问题
I have a sample Chrome packaged app which uses the Chrome sockets API to perform DNS service discovery. The heavy lifting is borrowed from the example here:
https://github.com/GoogleChrome/chrome-app-samples/tree/master/mdns-browser
I just use service names such as _pdl-datastream._tcp.local
(instead of the default of _services._dns-sd._udp.local
).
On both my Ubuntu and Windows setups (Chrome 25.0.1364.172), the app can successfully find my network printer; I can list its IP address and service instance name. However, it fails in Chrome OS on my Samsung Chromebook (Chrome 25.0.1364.173); nothing is found.
Any idea what the problem might be? Is this a known issue?
回答1:
You should check if it's the default firewall. On a Chromebook by default I believe all incoming connections are blocked.

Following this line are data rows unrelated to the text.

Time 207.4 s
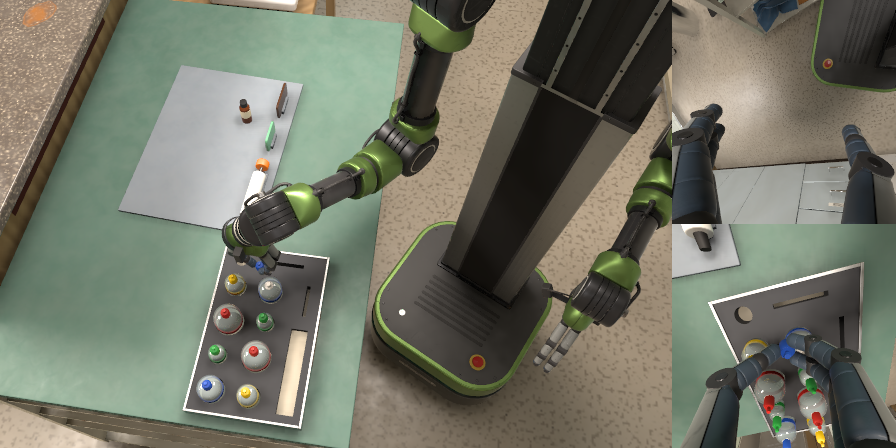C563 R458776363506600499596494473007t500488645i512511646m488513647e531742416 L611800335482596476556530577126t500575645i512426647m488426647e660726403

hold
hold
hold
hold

If you're running in dev mode you can do the following to allow all incoming udp traffic to test whether this is the problem:
- Press Ctrl+Alt+T to bring up a terminal window and type the following
- shell
- sudo iptables -I INPUT -p udp -j ACCEPT
回答2:
Yes, Chromebooks default to a restrictive firewall. However, if the incoming packet matches an outgoing one, the incoming packet should be permitted. Here's the list of firewall rules.
回答3:
According to the bug report created by Haw-Bin, this is verified as fixed since end of 2013.